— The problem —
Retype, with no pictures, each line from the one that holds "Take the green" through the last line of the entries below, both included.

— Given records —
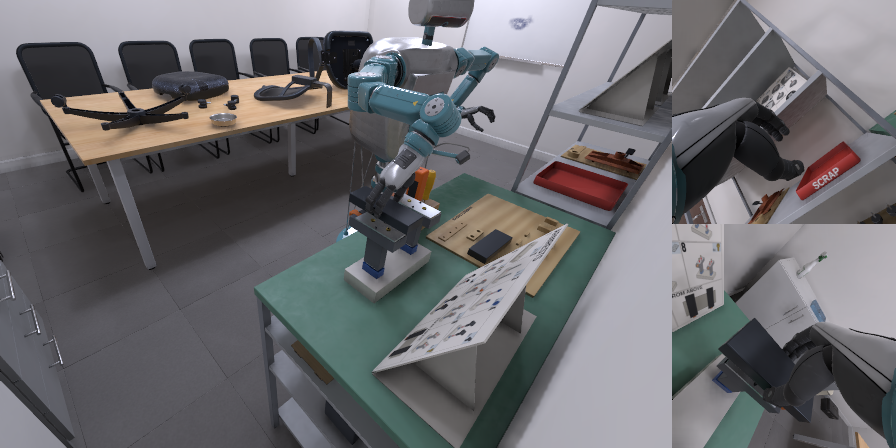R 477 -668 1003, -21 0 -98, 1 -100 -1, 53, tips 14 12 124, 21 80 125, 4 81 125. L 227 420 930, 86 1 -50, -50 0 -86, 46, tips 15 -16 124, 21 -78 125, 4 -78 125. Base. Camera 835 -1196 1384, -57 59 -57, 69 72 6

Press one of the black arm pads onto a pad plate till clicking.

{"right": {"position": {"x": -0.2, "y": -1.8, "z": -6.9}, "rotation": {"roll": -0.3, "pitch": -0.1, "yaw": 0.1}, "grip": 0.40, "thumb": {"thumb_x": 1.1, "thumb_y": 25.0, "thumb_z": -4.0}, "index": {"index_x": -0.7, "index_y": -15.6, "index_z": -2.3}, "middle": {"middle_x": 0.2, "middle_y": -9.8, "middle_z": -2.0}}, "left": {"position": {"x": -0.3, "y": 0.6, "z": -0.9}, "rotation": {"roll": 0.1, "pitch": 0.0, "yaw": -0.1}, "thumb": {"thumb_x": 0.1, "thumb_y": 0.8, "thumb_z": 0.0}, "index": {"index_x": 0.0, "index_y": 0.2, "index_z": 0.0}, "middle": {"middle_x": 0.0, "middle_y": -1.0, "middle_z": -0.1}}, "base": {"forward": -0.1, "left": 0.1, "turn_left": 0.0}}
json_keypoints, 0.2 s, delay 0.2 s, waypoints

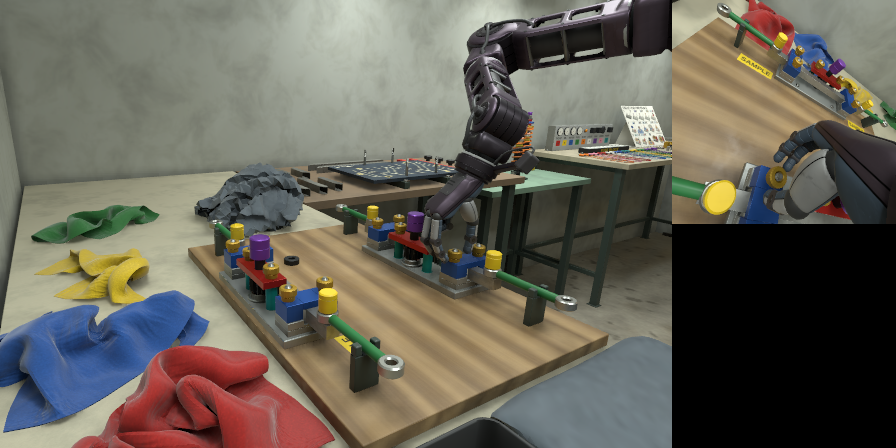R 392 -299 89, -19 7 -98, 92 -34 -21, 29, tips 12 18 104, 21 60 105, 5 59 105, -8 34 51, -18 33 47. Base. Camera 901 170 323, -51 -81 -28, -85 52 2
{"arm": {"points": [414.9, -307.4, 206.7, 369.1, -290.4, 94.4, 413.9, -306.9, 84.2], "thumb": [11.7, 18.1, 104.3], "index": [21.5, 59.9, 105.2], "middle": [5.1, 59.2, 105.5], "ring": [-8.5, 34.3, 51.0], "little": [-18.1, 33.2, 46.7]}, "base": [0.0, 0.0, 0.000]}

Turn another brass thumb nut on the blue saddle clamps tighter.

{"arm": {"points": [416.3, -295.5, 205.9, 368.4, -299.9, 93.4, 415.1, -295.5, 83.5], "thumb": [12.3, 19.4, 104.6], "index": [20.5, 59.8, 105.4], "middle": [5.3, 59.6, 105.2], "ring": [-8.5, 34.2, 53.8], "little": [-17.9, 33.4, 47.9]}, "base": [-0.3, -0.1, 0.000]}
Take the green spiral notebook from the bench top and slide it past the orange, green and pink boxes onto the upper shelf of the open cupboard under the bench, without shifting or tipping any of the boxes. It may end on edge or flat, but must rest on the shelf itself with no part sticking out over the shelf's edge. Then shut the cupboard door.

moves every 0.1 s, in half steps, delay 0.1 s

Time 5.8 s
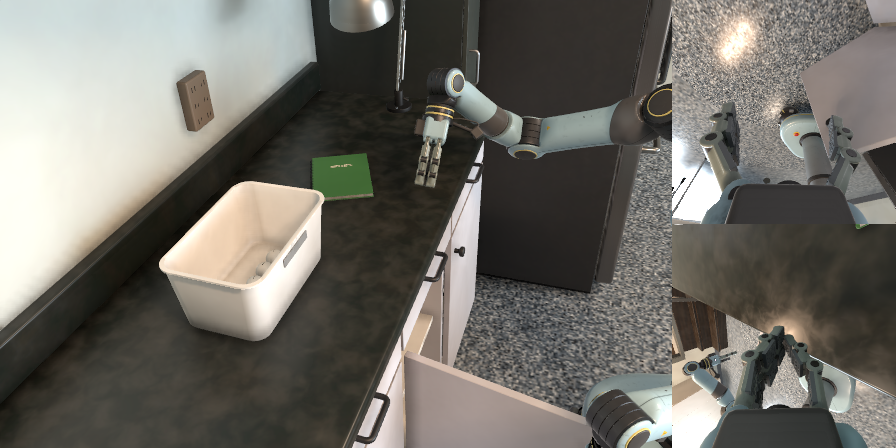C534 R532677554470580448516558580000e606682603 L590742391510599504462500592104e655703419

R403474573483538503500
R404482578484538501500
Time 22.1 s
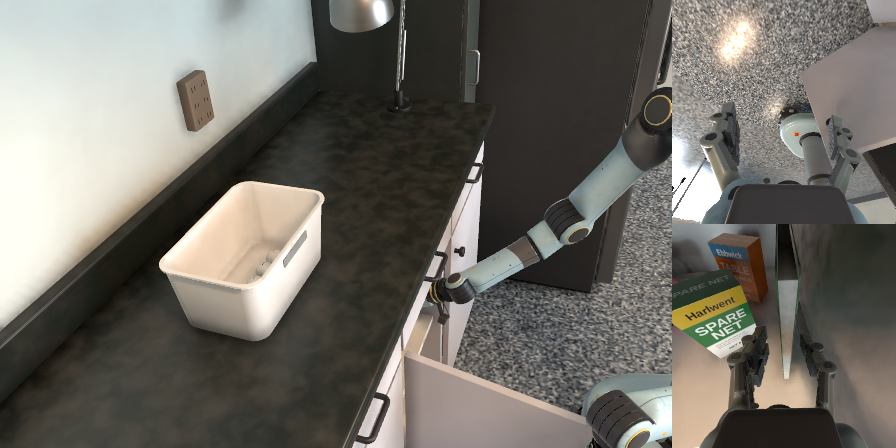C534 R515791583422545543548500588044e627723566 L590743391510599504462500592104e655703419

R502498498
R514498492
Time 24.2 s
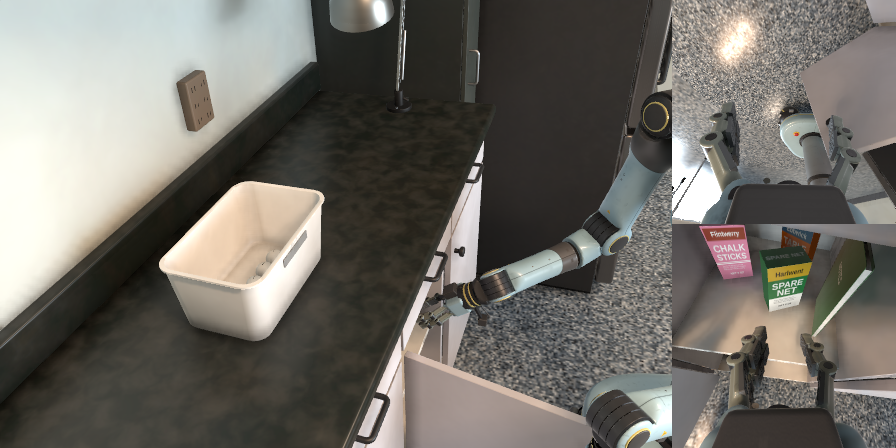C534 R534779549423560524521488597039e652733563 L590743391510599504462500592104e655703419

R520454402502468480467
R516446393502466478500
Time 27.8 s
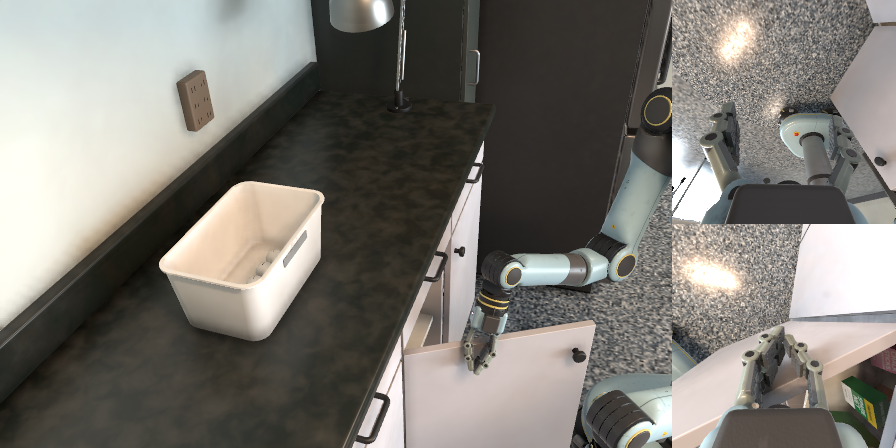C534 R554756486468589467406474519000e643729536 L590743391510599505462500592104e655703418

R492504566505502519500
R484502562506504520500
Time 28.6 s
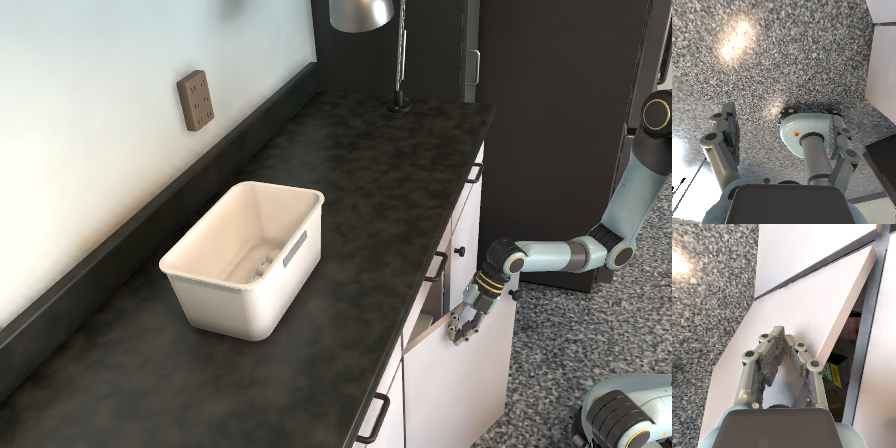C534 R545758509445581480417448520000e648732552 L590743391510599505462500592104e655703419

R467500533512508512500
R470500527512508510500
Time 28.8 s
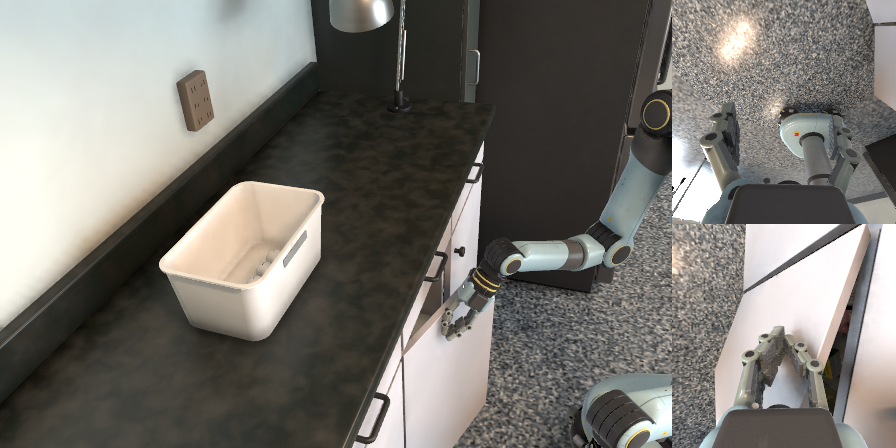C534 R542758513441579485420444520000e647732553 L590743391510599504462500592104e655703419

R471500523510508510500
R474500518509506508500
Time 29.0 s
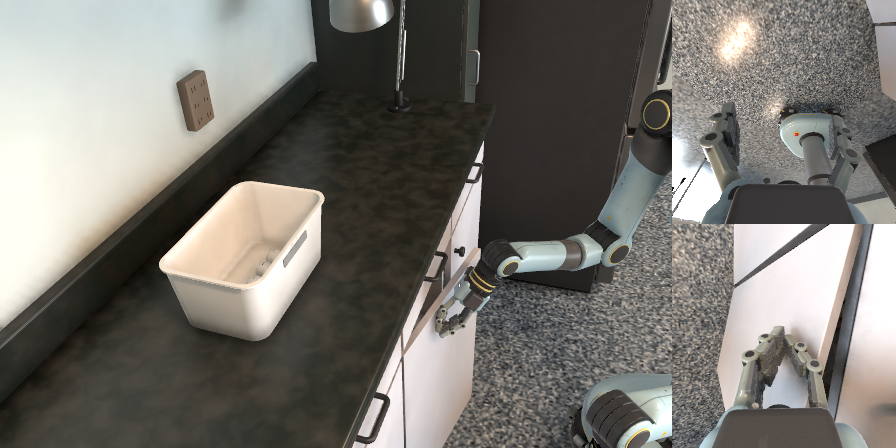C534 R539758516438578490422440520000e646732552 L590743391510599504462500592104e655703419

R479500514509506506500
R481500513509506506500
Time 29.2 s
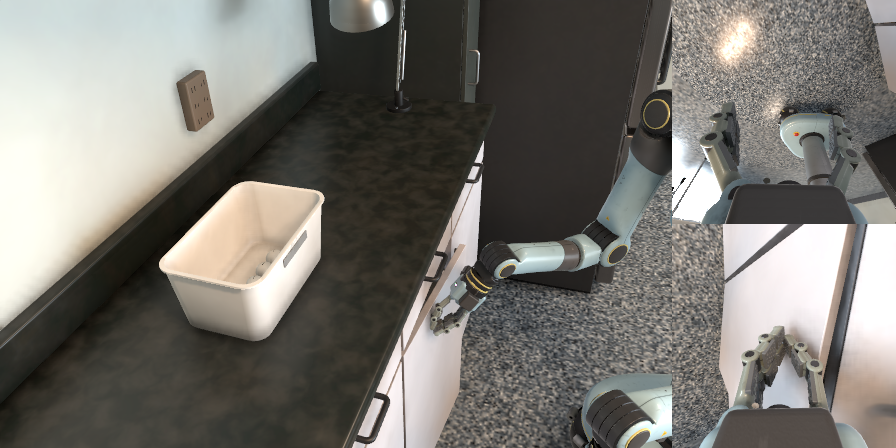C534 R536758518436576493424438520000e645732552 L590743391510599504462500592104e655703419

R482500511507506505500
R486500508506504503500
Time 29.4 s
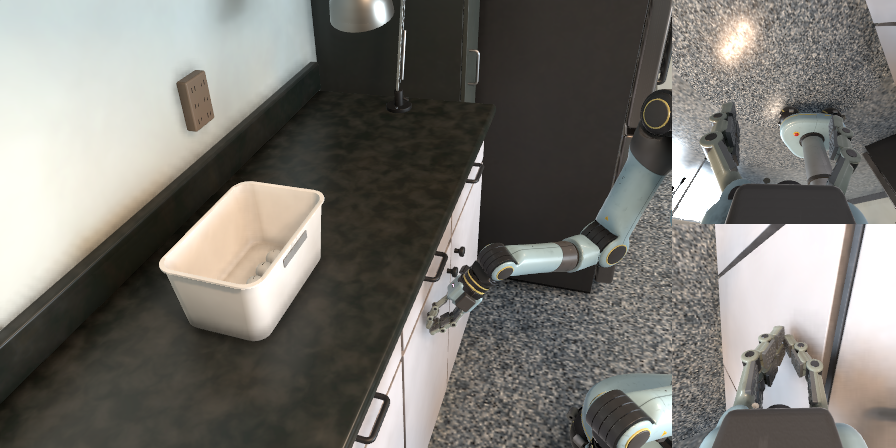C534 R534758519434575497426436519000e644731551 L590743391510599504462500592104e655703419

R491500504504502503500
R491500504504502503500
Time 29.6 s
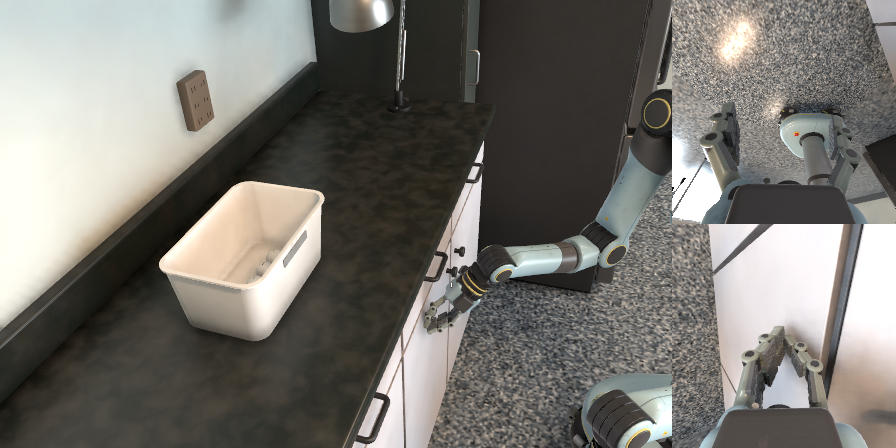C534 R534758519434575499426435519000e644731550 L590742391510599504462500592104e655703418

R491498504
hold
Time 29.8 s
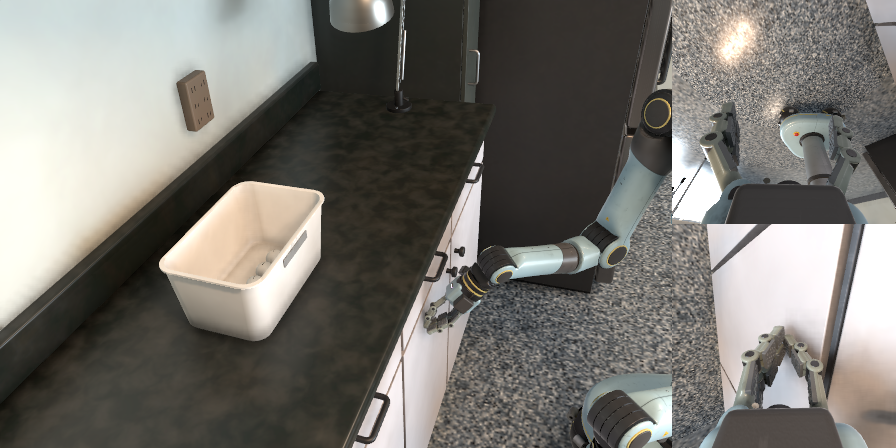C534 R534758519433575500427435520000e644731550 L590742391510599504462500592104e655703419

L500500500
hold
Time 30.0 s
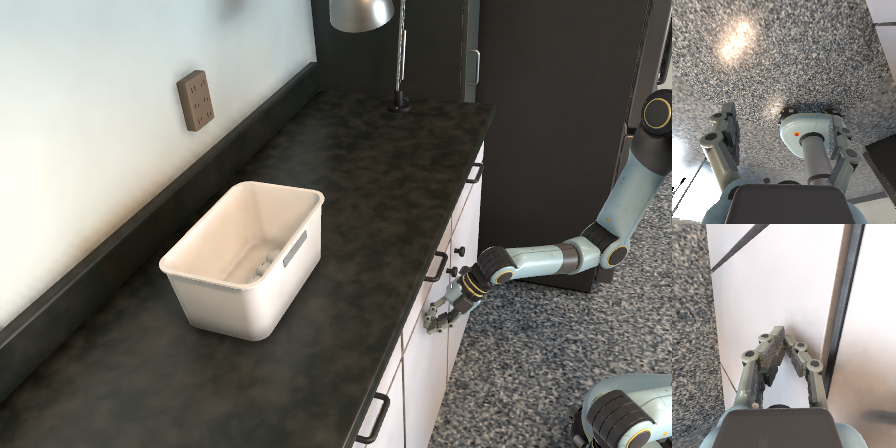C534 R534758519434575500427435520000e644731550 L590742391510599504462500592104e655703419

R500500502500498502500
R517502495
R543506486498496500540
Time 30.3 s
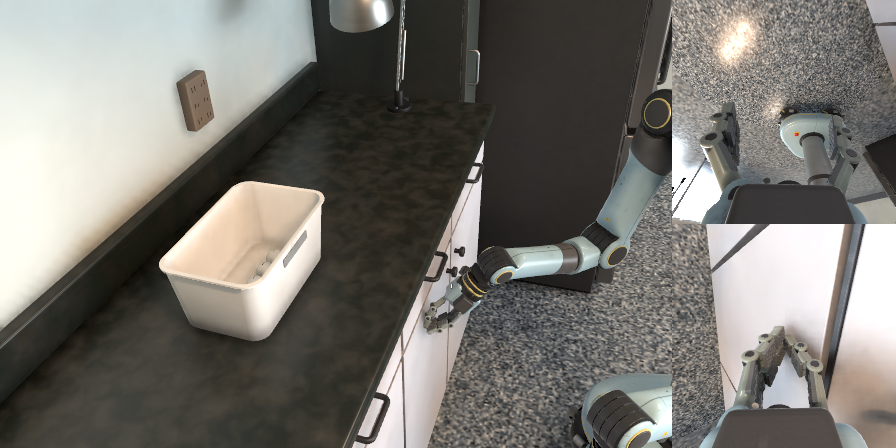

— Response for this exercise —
Take the green spiral notebook from the bench top and slide it past the orange, green and pink boxes onto the upper shelf of the open cupboard under the bench, without shifting or tipping any of the boxes. It may end on edge or flat, but must rest on the shelf itself with no part sticking out over the shelf's edge. Then shut the cupboard door.

moves every 0.1 s, in half steps, delay 0.1 s

Time 5.8 s
C534 R532677554470580448516558580000e606682603 L590742391510599504462500592104e655703419

R403474573483538503500
R404482578484538501500
Time 22.1 s
C534 R515791583422545543548500588044e627723566 L590743391510599504462500592104e655703419

R502498498
R514498492
Time 24.2 s
C534 R534779549423560524521488597039e652733563 L590743391510599504462500592104e655703419

R520454402502468480467
R516446393502466478500
Time 27.8 s
C534 R554756486468589467406474519000e643729536 L590743391510599505462500592104e655703418

R492504566505502519500
R484502562506504520500
Time 28.6 s
C534 R545758509445581480417448520000e648732552 L590743391510599505462500592104e655703419

R467500533512508512500
R470500527512508510500
Time 28.8 s
C534 R542758513441579485420444520000e647732553 L590743391510599504462500592104e655703419

R471500523510508510500
R474500518509506508500
Time 29.0 s
C534 R539758516438578490422440520000e646732552 L590743391510599504462500592104e655703419

R479500514509506506500
R481500513509506506500
Time 29.2 s
C534 R536758518436576493424438520000e645732552 L590743391510599504462500592104e655703419

R482500511507506505500
R486500508506504503500
Time 29.4 s
C534 R534758519434575497426436519000e644731551 L590743391510599504462500592104e655703419

R491500504504502503500
R491500504504502503500
Time 29.6 s
C534 R534758519434575499426435519000e644731550 L590742391510599504462500592104e655703418

R491498504
hold
Time 29.8 s
C534 R534758519433575500427435520000e644731550 L590742391510599504462500592104e655703419

L500500500
hold
Time 30.0 s
C534 R534758519434575500427435520000e644731550 L590742391510599504462500592104e655703419

R500500502500498502500
R517502495
R543506486498496500540
Time 30.3 s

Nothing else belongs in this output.